Cultured cells were collected, spun, washed with PBS, and then resuspended at 1–10 million cells/mL in PBS. CFSE (Biolegend, Cat #423801) was prepared per the manufacturer’s protocol to make a 5mM stock solution in DMSO. At time of use, this stock solution was diluted 1:1000 in PBS for a 5μM working solution, and then added in a 1:1 v/v ratio to the cell suspension. After mixing, cells were incubated for 5 minutes in the dark at room temperature. The stain was then quenched with a volume of media that was 5× the stain volume (e.g. 2ml + 10ml), and incubated for one minute at room temperature in the dark. Cells were then spun down and resuspended in X-vivo media prior to restimulation.

For CFSE staining of arrayed cells that were edited with RNPs, cells were collected from multiple replicate plates and combined into a deep well 96-well plate. Cells were spun down in the deep-well plate and after decanting the media, resuspended in 0.5mL of PBS per well using a manual multichannel pipette. CFSE was prepared to make a 5uM working solution in PBS per the manufacturer’s protocol as described above. Next, 0.5mL of the 5μM CFSE was then added in a 1:1 v/v ratio to each well of cells using the multichannel pipette. After mixing, cells were incubated for 5 minutes in the dark at room temperature. The stain was then quenched with 1 mLs of X-Vivo media using a multichannel pipette, and incubated for one minute at room temperature in the dark. Cells were then spun down in the deep-well plate, CFSE was decanted, and then cells were resuspended in X-Vivo media prior to restimulation.
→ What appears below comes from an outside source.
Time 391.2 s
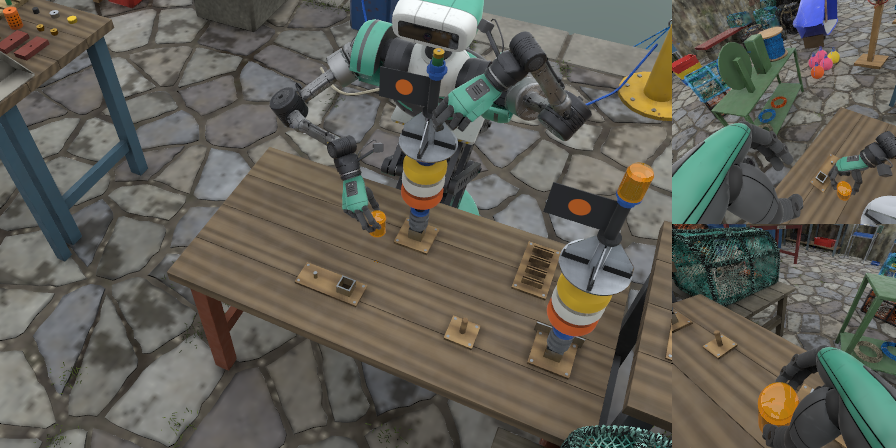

T Cell Proliferation Screen Pipeline

PBMCs from multiple healthy human donors were isolated from TRIMA residuals, as above. After CD8+ T cells isolation (Day 0), cells were stimulated with plate-bound anti-human CD3/CD28 and IL-2 at 50U/mL. The following day, 24 hours after stimulation (Day 1), cells were transduced with concentrated lentivirus encoding the pooled sgRNA library, as above. 24 hours after transduction (Day 2), cells were electroporated with Cas9 protein. Cells were then cultured in media with IL-2 at 50U/mL and split every two days, keeping a density of 1e6 cells/mL. On day 14, cells were CFSE stained and then restimulated with ImmunoCult Human CD3/CD28/CD2 T Cell Activator (STEMCELL, Cat #10970). ImmunoCult was used at 1/16 of the manufacturer’s recommended dose of 25μL/1e6 cells.. Four days later cells were FACS sorted based on CFSE level. Specifically, we defined the non-proliferating cells as those with the highest CFSE peak, and the highly proliferative cells as in the 3rd highest CFSE peak and below (Figure S1G). For the T cell proliferation screen with adenosine receptor 2A agonist, CGS-21680 (TOCRIS, Cat #1063), CGS- 21680 was first resuspended in DMSO for a stock solution of 10mM, and then added to media for a final concentration of 20μM.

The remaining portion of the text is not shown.